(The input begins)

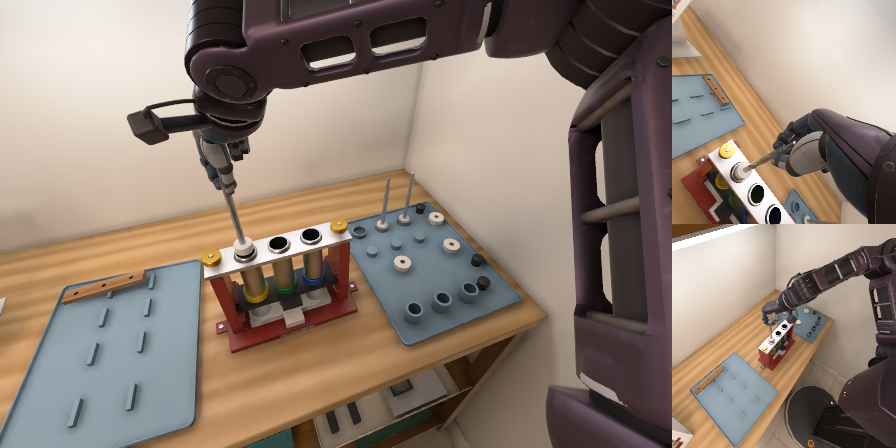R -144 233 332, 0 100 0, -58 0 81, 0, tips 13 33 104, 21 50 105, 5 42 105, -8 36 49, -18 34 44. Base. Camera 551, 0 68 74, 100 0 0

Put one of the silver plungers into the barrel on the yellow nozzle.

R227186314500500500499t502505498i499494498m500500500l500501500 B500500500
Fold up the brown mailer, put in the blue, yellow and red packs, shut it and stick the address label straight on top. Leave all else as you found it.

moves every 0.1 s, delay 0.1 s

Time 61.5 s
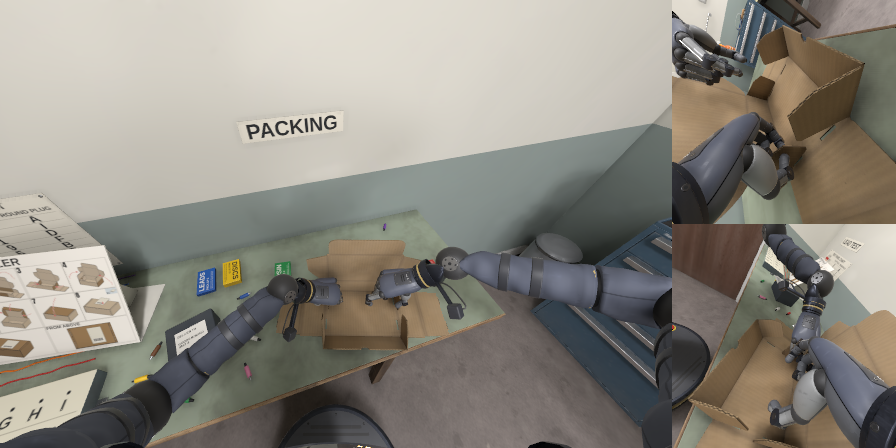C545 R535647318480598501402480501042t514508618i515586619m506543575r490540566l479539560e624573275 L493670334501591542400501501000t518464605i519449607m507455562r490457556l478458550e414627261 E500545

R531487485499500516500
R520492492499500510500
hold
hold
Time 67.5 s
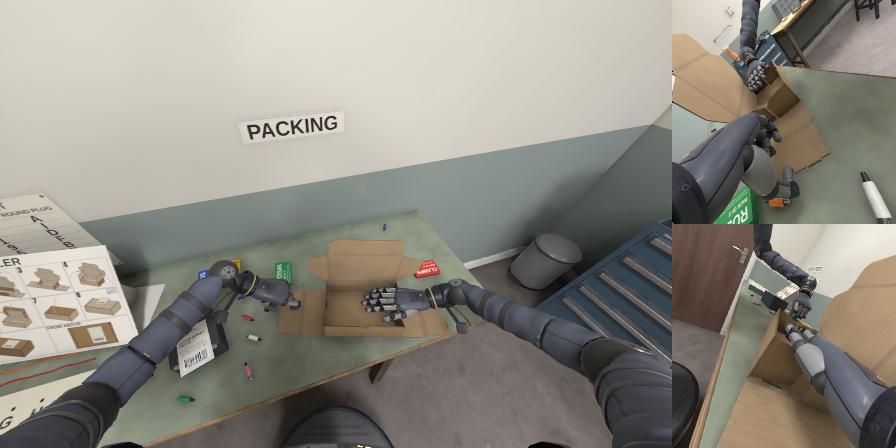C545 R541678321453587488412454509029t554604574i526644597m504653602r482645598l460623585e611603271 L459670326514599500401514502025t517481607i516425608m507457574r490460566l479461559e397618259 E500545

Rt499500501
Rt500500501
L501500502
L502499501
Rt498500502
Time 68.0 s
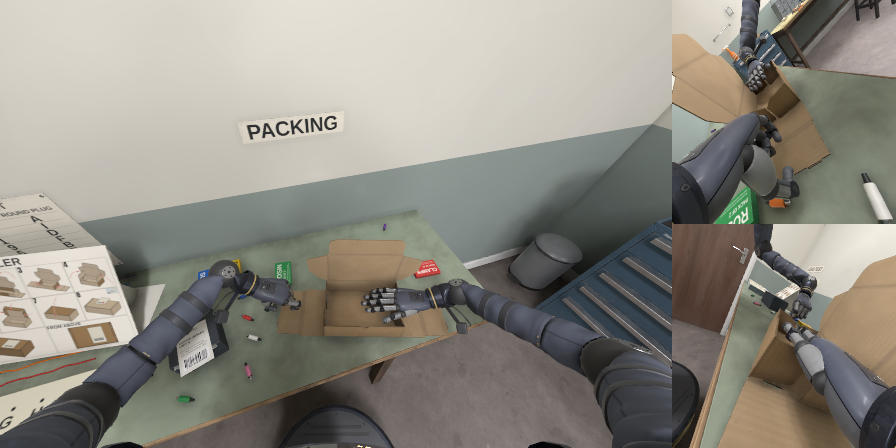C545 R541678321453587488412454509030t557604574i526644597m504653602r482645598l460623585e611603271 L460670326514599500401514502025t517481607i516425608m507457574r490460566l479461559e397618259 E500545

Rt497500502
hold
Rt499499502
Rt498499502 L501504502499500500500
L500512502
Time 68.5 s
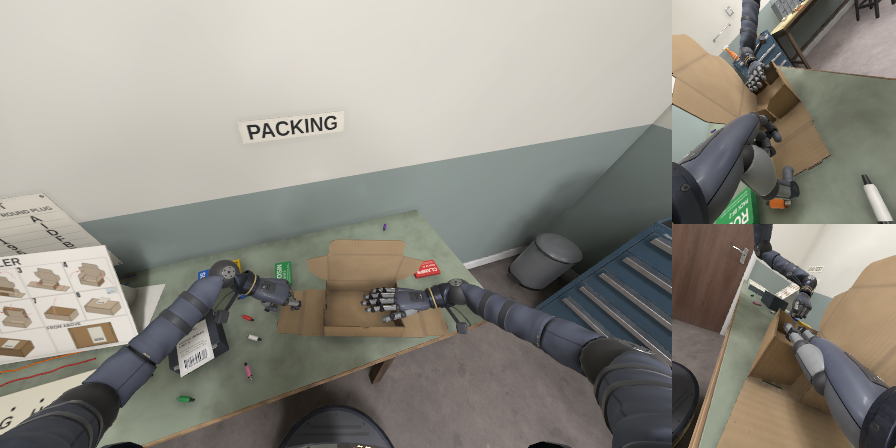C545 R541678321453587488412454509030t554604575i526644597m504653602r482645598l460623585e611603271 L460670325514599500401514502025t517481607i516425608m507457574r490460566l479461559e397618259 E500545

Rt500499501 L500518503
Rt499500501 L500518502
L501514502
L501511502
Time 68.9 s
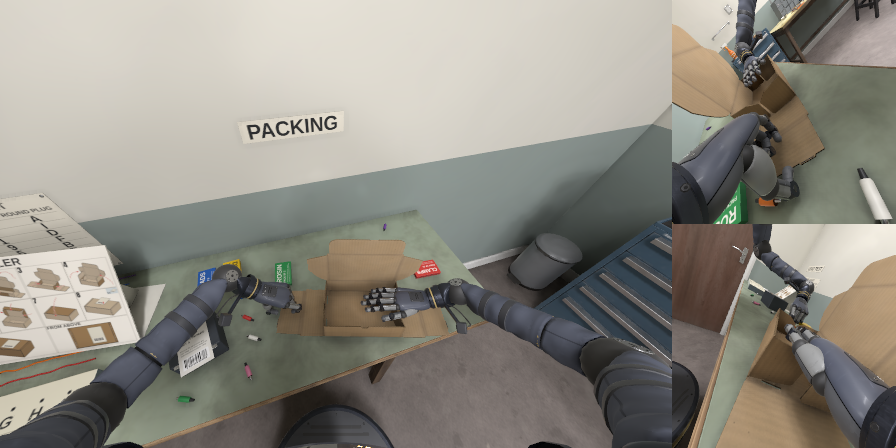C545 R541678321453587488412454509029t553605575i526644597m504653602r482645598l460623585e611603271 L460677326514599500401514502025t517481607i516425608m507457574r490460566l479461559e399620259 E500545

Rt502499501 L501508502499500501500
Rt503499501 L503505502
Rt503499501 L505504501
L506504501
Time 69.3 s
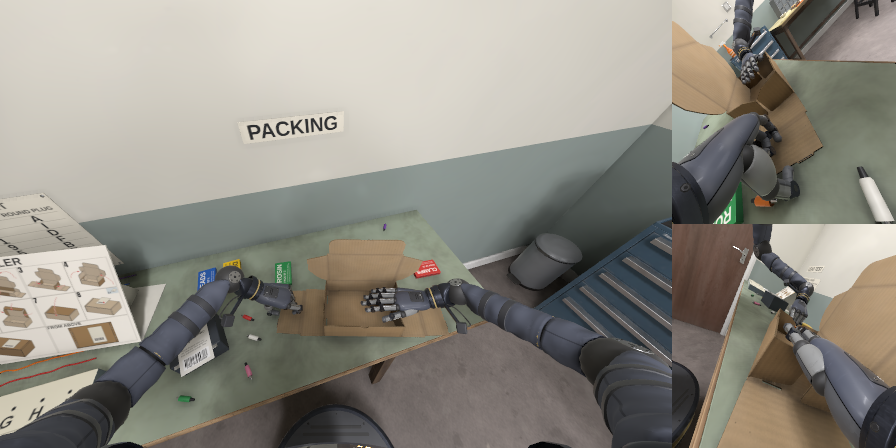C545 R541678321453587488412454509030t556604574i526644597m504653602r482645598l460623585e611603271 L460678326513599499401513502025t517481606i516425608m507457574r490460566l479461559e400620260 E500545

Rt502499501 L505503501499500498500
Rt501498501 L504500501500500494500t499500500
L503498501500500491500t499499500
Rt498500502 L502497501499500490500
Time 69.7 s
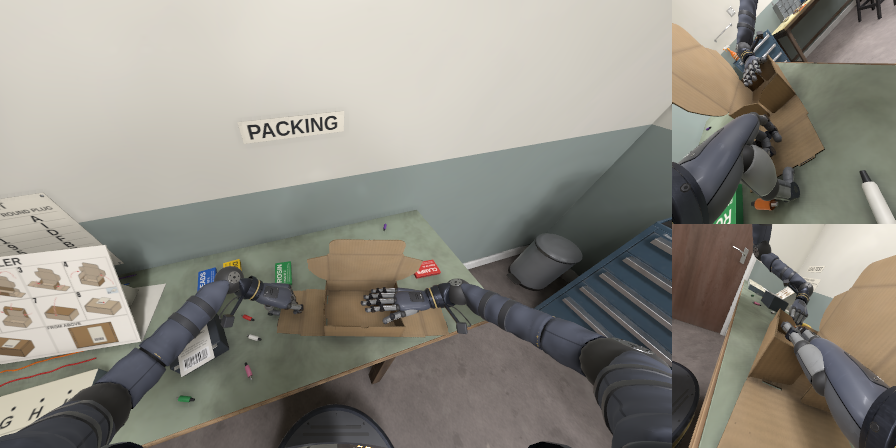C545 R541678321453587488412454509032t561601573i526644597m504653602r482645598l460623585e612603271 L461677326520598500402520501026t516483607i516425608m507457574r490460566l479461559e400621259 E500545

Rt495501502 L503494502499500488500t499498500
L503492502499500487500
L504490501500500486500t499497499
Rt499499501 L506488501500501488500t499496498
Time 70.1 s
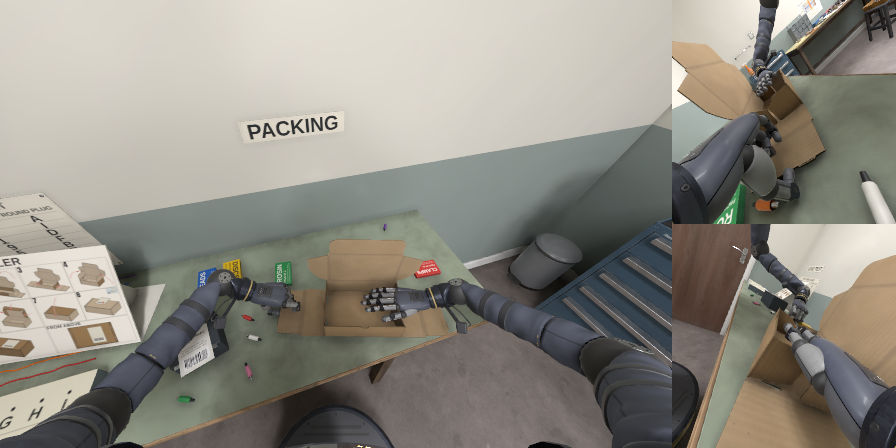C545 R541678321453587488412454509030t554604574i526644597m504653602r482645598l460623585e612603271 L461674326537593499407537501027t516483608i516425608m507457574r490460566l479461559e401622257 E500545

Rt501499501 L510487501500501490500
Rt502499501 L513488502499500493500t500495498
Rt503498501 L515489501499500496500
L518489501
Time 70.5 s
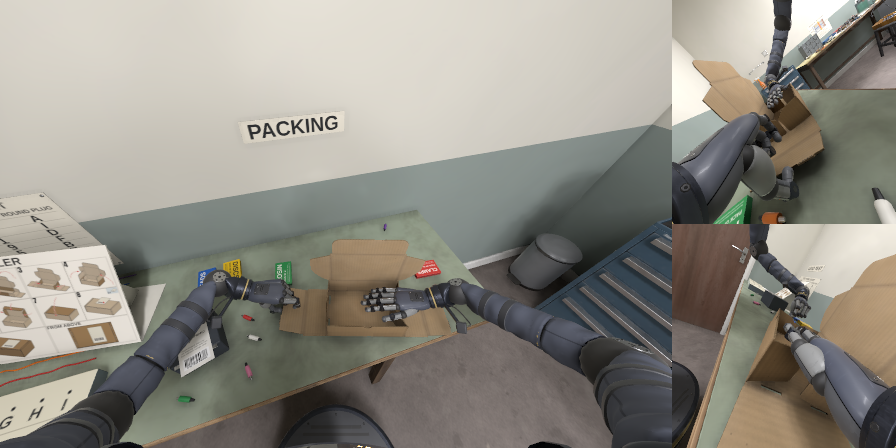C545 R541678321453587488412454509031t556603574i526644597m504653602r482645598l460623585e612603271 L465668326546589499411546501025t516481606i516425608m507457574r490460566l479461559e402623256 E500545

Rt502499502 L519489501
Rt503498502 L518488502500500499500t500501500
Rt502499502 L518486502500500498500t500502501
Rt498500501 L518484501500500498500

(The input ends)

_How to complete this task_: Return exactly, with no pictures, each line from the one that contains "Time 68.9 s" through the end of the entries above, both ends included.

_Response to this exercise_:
Time 68.9 s
C545 R541678321453587488412454509029t553605575i526644597m504653602r482645598l460623585e611603271 L460677326514599500401514502025t517481607i516425608m507457574r490460566l479461559e399620259 E500545

Rt502499501 L501508502499500501500
Rt503499501 L503505502
Rt503499501 L505504501
L506504501
Time 69.3 s
C545 R541678321453587488412454509030t556604574i526644597m504653602r482645598l460623585e611603271 L460678326513599499401513502025t517481606i516425608m507457574r490460566l479461559e400620260 E500545

Rt502499501 L505503501499500498500
Rt501498501 L504500501500500494500t499500500
L503498501500500491500t499499500
Rt498500502 L502497501499500490500
Time 69.7 s
C545 R541678321453587488412454509032t561601573i526644597m504653602r482645598l460623585e612603271 L461677326520598500402520501026t516483607i516425608m507457574r490460566l479461559e400621259 E500545

Rt495501502 L503494502499500488500t499498500
L503492502499500487500
L504490501500500486500t499497499
Rt499499501 L506488501500501488500t499496498
Time 70.1 s
C545 R541678321453587488412454509030t554604574i526644597m504653602r482645598l460623585e612603271 L461674326537593499407537501027t516483608i516425608m507457574r490460566l479461559e401622257 E500545

Rt501499501 L510487501500501490500
Rt502499501 L513488502499500493500t500495498
Rt503498501 L515489501499500496500
L518489501
Time 70.5 s
C545 R541678321453587488412454509031t556603574i526644597m504653602r482645598l460623585e612603271 L465668326546589499411546501025t516481606i516425608m507457574r490460566l479461559e402623256 E500545

Rt502499502 L519489501
Rt503498502 L518488502500500499500t500501500
Rt502499502 L518486502500500498500t500502501
Rt498500501 L518484501500500498500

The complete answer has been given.